1968 Gibson Dove: Logo Repair

This amazing old Gibson Dove dates back to 1968. It’s a clean guitar with few bumps and knocks; it’s amazing to see a guitar of this age without any splits or cracks.


However, there is one nagging issue and that’s with its logo, half of it is missing!

It was made in the days when Gibson, in their wisdom, inlayed a M.O.P. plate into the headstock, attached the logo stencils and spray-painted the negative space.  After many decades the paint has begun to flake off.  I wonder how many more of these from that era are out there with similar peeling logos.

The remedy is quite straightforward. A logo stencil will need to be created. Care must be taken in masking off the area around the stencil because of the fragile finish.

A positive logo is made up and attached. The remainder on the head is masked-off


Numerous coats of nitrocellulose lacquer must be applied to build a suitable thickness

This is the result after many layers

The new logo is carefully cleaned-up and cut-back
The logo and headstock is treated to several coats of shellac to seal,  protect and help with the aging effect.



4 Responses to “1968 Gibson Dove: Logo Repair”

  1. Matthew Lechtzier Says:

    I also have a Gibson Dive, my vintage being 1963. I have just acquired it and while in my opinion it is acoustically lovely, it is in some need for costemtic repair (to the neck and back).

    Is this something you would consider doing? If so, can you tell me generally about the logistics?

    Matthew, Maida Vale

  2. Julien Says:

    Hello Graham,

    I have recently acquired a 68′ dove. Beautiful guitar, in extremely prestine condition, although i have one problem with it.. BUZZING, how do you think i should go about to fix this problem? i dont really want to play around with the action at all really, its perfect where it is, i was thinking maybe changing the nut and somehow play around with the bridge (tune-o-matic) but im not too farmiliar with that bridge. Any suggestions ? please e-mail me back at your earliest opportunity.


    • Graham Parker Luthier Says:

      Hi Juien,
      The first thing to check would be the frets.

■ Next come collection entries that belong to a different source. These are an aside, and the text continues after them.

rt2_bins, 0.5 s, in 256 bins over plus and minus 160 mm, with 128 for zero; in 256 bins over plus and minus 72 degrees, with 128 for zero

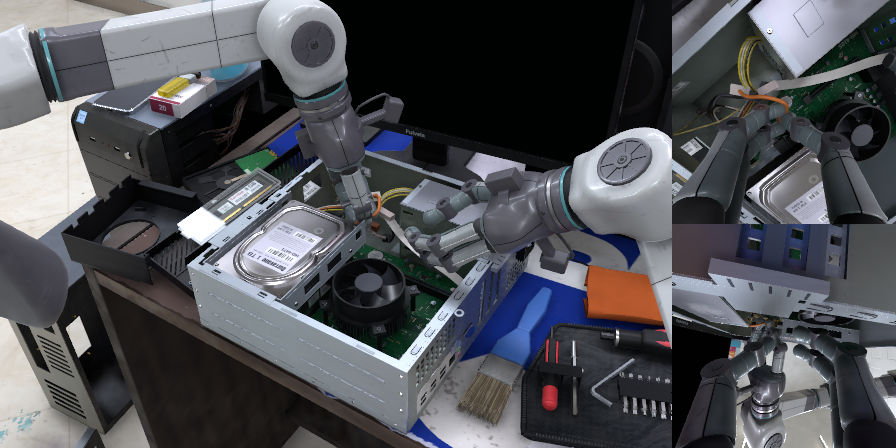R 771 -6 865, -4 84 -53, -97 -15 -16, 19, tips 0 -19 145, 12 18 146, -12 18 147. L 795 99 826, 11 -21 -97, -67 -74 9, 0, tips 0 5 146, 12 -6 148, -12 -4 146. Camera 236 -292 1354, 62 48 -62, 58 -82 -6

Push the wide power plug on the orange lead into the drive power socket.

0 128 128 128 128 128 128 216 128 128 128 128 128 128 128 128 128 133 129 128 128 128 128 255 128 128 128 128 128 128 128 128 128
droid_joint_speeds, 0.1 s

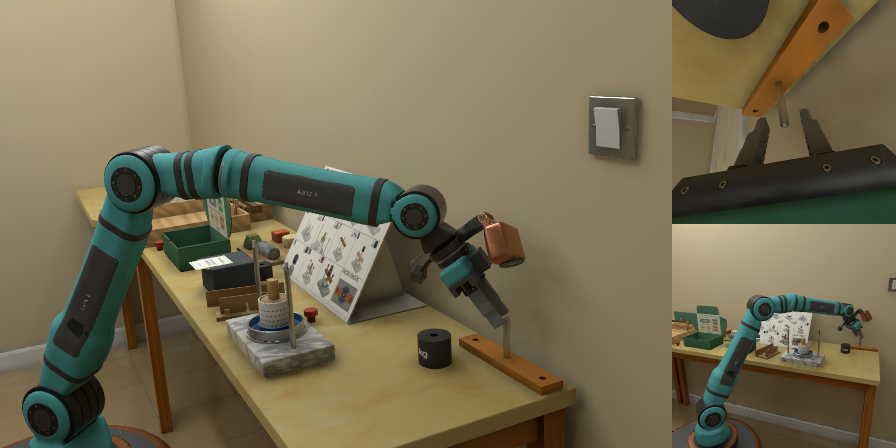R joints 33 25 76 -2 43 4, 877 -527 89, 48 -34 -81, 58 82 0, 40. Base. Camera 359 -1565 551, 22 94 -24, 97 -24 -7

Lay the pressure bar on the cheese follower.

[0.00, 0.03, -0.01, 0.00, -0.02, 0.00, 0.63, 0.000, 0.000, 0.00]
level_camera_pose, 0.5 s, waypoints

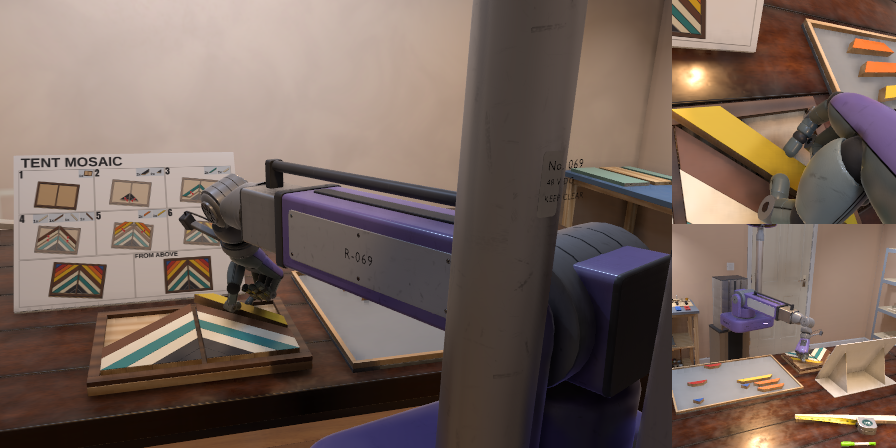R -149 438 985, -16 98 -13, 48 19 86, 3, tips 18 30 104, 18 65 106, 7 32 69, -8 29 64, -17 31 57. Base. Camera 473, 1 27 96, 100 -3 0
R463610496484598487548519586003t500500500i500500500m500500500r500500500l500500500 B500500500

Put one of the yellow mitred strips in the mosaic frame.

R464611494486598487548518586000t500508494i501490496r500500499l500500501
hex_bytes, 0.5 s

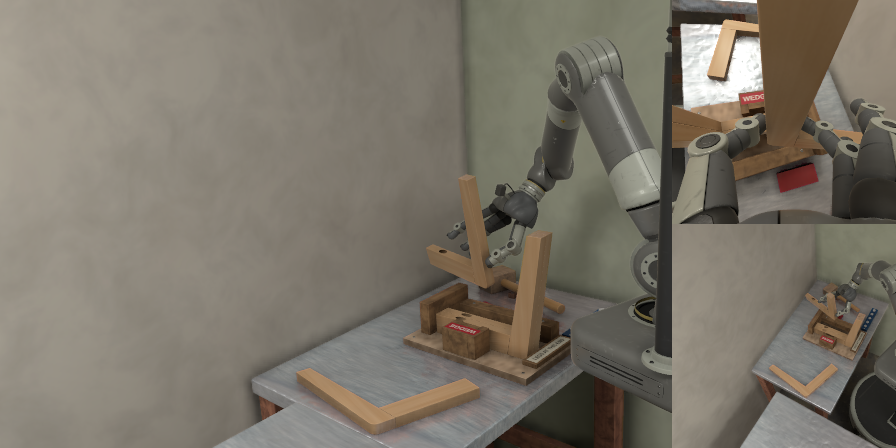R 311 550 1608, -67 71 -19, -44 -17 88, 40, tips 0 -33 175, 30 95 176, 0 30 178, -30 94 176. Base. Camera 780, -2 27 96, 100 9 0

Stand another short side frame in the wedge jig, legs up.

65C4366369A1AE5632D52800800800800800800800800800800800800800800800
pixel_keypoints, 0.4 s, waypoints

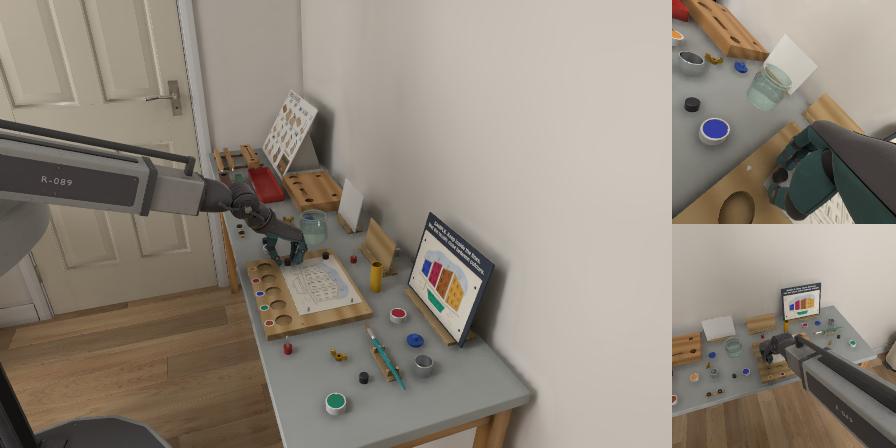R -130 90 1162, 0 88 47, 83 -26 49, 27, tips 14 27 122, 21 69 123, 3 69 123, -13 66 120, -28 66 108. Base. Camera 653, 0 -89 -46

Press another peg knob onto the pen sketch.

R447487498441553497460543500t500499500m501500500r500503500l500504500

Check for any high frets and deal with them accordingly. Once any fret height or wear issues have been eliminated this will give a good bases to set the playing action. Truss-rod and saddle height should be balanced accordingly.
      Replacing the nut will do nothing unless the rattling issue is on the open strings. If the rattle is on the open strings it will suggest that the strings are rattling on the first fret. This can be easily resolved with a simple truss-rod adjustment. I would suggest that you should take this guitar to your local Luthier or Guitar Tech to have any adjustments made.